Aquel llamado de Zambada a no pelear por su secuestro parecía un mensaje cifrado en sentido contrario. Por la dimensión de la afrenta era imposible no responder. Si algún novelista hubiese inventado el secuestro del Mayo, tal como se dio, no hubiera tenido ningún crédito ni como ficción. Por eso creímos muchos que se había entregado voluntariamente hasta que esa idea perdió credibilidad sobre todo debido a la intensidad de la guerra.

¿Cuándo terminará? es una pregunta que nos hacemos muchos, pero es imposible preverlo. Lo que sí puede afirmarse es que acabará cuando uno de los dos grupos deje de existir por lo menos en Sinaloa. Sus estructuras están disgregadas en buena parte del país y se seguirán dando con todo donde se encuentren, pero en Sinaloa el fin de la guerra implica que uno de los dos bandos ya no opere aquí. No hay cabida para los dos. El gobierno lo sabe y como está interesado en que esto acabe enfocará sus operaciones sobre el grupo que considere menos vital. Creo que lo está haciendo desde hace mucho, casi desde que empezó este infierno.
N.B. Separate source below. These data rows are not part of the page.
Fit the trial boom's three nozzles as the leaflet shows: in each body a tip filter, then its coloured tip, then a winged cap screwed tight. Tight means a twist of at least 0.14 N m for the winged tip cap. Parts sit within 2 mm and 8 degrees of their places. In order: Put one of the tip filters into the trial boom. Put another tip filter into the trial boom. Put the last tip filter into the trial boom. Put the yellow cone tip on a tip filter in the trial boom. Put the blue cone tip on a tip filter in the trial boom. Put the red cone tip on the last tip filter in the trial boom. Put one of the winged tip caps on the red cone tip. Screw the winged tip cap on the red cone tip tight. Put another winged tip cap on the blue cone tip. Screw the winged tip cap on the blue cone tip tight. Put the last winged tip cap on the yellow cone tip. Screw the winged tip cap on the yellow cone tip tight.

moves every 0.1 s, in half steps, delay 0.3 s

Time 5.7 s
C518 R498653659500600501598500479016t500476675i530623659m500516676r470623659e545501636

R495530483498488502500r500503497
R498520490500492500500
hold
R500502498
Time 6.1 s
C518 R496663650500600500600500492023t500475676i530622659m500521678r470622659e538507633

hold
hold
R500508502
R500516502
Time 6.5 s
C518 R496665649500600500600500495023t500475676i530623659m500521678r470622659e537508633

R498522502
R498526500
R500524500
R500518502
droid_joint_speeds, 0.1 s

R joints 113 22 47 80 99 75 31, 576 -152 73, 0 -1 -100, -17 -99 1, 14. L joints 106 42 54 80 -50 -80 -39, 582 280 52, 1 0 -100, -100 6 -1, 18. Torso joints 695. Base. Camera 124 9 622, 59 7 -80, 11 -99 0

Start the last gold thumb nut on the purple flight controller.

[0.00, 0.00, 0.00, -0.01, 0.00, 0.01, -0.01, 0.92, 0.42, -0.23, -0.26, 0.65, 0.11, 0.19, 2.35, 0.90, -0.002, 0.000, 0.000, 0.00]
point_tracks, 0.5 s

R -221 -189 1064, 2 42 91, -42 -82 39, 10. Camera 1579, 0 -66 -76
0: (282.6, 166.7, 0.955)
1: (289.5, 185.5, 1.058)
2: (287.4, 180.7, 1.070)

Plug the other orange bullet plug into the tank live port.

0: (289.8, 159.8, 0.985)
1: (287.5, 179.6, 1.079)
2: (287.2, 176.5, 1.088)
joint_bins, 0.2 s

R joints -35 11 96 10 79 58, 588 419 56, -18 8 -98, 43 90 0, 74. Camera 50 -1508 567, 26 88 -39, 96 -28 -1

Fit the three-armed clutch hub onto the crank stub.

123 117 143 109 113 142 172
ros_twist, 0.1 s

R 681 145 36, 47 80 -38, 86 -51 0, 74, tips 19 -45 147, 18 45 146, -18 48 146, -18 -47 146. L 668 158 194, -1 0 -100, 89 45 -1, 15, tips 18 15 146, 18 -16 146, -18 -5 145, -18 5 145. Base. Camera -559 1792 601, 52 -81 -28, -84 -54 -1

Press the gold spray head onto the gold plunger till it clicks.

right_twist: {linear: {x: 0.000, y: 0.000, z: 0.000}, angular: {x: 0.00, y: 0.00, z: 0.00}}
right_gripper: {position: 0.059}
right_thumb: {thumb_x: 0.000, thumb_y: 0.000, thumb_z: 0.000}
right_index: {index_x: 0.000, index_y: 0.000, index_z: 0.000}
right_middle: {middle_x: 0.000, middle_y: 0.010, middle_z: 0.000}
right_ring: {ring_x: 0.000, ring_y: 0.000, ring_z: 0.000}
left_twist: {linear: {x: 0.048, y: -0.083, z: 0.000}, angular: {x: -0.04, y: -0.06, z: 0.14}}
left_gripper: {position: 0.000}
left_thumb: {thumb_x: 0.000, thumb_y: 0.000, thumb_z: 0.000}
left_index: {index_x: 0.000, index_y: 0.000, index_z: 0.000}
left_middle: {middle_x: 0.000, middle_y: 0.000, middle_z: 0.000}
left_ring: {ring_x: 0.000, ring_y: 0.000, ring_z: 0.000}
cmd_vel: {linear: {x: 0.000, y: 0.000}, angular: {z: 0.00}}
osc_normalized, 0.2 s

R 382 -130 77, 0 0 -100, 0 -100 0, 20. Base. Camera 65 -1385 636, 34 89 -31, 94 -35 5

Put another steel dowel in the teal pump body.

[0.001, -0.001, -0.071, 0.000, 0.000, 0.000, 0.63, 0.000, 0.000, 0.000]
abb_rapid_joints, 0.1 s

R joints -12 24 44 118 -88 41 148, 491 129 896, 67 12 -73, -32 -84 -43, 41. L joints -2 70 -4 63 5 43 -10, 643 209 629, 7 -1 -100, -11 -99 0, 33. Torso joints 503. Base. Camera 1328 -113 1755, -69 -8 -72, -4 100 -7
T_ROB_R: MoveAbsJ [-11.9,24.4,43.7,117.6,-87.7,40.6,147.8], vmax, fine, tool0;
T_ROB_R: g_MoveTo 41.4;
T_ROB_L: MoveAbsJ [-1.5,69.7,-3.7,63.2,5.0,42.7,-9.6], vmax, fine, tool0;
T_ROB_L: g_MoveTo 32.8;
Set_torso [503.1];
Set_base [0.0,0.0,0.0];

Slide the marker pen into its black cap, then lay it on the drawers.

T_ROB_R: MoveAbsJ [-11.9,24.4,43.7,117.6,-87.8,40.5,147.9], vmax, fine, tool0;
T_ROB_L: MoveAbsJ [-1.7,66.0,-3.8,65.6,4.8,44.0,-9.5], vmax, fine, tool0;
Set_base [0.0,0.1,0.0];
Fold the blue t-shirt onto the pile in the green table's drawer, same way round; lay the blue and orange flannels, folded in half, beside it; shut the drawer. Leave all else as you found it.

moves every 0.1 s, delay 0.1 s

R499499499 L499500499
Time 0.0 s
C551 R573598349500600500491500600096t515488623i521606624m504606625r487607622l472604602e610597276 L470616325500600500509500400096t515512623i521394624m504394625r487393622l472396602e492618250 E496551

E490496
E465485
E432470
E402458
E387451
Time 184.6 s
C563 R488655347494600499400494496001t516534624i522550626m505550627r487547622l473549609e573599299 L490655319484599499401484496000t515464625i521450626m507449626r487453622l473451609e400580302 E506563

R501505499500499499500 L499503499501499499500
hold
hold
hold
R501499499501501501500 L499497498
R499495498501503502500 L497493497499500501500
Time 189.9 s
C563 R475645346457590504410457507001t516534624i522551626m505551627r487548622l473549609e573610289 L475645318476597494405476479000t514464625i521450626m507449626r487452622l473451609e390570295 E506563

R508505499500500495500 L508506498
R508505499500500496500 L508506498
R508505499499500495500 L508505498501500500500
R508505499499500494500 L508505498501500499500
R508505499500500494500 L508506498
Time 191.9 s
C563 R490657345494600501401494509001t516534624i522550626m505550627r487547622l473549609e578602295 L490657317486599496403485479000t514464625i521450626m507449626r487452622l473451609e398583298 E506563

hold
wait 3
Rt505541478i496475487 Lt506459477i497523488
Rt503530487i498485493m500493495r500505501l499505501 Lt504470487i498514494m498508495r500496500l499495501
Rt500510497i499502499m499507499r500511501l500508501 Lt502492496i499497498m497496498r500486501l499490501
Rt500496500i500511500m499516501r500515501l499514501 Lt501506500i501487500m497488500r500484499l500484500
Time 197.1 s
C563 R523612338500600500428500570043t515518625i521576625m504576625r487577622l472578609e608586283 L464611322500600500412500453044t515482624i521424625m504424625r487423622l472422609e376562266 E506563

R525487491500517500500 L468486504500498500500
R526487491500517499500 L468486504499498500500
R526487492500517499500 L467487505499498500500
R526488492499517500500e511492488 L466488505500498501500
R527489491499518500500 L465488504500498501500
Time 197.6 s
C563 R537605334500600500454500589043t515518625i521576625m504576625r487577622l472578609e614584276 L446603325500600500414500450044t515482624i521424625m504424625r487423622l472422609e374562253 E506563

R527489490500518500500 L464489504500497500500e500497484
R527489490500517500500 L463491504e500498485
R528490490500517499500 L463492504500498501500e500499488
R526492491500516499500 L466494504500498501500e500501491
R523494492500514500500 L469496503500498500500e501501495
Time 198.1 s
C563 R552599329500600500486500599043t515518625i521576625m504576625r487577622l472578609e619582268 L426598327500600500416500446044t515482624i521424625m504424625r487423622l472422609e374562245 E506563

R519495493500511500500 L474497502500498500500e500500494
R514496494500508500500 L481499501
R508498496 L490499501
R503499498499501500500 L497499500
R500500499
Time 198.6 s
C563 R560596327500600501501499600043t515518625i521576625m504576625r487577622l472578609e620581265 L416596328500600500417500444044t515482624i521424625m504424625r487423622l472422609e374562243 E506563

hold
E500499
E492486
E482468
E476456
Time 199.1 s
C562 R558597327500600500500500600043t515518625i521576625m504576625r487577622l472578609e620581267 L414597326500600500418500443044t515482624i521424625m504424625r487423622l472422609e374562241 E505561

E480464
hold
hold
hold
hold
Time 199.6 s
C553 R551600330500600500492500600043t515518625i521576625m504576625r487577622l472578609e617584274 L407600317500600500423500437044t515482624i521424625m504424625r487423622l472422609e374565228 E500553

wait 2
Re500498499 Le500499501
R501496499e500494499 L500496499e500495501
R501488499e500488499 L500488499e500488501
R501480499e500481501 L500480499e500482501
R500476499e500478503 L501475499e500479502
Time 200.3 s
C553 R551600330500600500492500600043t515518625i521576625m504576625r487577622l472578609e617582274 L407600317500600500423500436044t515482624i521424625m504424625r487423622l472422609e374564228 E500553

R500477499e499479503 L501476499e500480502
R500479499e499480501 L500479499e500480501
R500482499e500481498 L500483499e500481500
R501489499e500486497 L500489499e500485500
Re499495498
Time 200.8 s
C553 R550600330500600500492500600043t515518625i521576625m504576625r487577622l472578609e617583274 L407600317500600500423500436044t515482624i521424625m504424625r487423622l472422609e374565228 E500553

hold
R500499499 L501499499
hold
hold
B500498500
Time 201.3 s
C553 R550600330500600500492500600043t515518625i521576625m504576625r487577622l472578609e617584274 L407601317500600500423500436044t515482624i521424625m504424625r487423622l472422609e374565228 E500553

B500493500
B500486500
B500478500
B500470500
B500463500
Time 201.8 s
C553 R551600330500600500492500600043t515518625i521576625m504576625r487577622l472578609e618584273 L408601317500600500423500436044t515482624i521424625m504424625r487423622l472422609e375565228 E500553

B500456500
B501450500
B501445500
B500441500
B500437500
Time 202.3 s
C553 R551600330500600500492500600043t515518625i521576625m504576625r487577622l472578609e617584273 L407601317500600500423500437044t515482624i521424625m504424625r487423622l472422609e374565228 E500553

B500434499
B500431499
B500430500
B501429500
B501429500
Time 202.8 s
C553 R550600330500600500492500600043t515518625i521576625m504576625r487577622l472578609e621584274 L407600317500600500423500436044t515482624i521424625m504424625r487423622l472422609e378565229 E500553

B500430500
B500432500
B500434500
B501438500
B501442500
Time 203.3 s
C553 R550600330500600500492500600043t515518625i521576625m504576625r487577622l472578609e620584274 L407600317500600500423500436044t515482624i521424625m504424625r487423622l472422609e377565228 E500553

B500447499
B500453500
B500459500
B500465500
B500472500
El Cártel de Sinaloa seguirá existiendo con otra fisionomía, pero no va a desaparecer. Hablaba al principio que el cártel decantó en dos familias, los Guzmán y los Zambada. Los Fernández, los Cázares, los Esparragoza… que en otro tiempo integraron el cártel, fueron perdiendo protagonismo por distintas razones, a unos los agarraron y otros murieron. Esas familias siguen operando, pero casi desvinculadas por completo de Sinaloa.

Bola y cadena

LA DEMANDA DE UNA PAZ VERDADERA, no de una pax narca, es muy legítima. A partir de ella se pueden crear movimientos y condiciones para conseguirla, aunque esto ocurra en el muy largo plazo. Podrán terminarse las confrontaciones, pero las causas seguirán allí, como el viejo dinosaurio. Dejamos correr muy lejos las cosas, el gobierno y la sociedad, los dos con altos niveles de complicidad, y por ello seguiremos padeciendo sus estragos por muchos años.

Sentido contrario

ALGO PASA CON LA POLICÍA MUNICIPAL de Mazatlán, que está siendo objeto de ataques con explosivos. Han agredido a agentes en distintos momentos y ahora acuden a esta forma de agresión. Como en muchos municipios, la corporación ha sido acusada de estar coludida con el narco y las agresiones no pueden estar desvinculadas de compromisos que tal vez ahora no estén cumpliendo. O de alguna voltereta.

Humo negro

AHORA RESULTA QUE TAMBIÉN GUASAVE compró patrullas bajo el mismo esquema que usó Gerardo Vargas en Ahome y por lo cual fue separado del cargo y vinculado a proceso. ¿Qué hará la fiscalía en este caso y que hará el Congreso del Estado? Apuesto que nada.

Artículo publicado el 7 de septiembre de 2025 en la edición 1180 del semanario Ríodoce.